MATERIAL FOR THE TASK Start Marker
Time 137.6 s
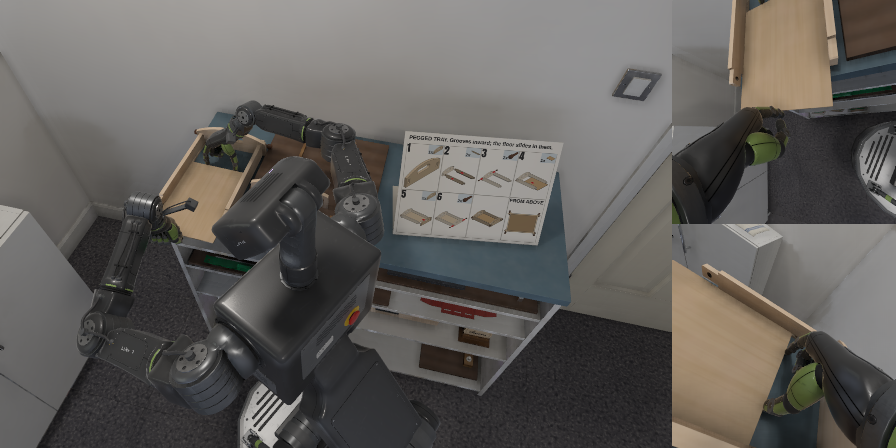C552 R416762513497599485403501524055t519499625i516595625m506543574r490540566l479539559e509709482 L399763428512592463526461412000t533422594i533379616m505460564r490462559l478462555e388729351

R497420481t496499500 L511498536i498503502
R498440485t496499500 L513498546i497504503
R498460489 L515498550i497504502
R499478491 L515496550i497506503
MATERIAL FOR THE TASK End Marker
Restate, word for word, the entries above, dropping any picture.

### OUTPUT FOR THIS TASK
Time 137.6 s
C552 R416762513497599485403501524055t519499625i516595625m506543574r490540566l479539559e509709482 L399763428512592463526461412000t533422594i533379616m505460564r490462559l478462555e388729351

R497420481t496499500 L511498536i498503502
R498440485t496499500 L513498546i497504503
R498460489 L515498550i497504502
R499478491 L515496550i497506503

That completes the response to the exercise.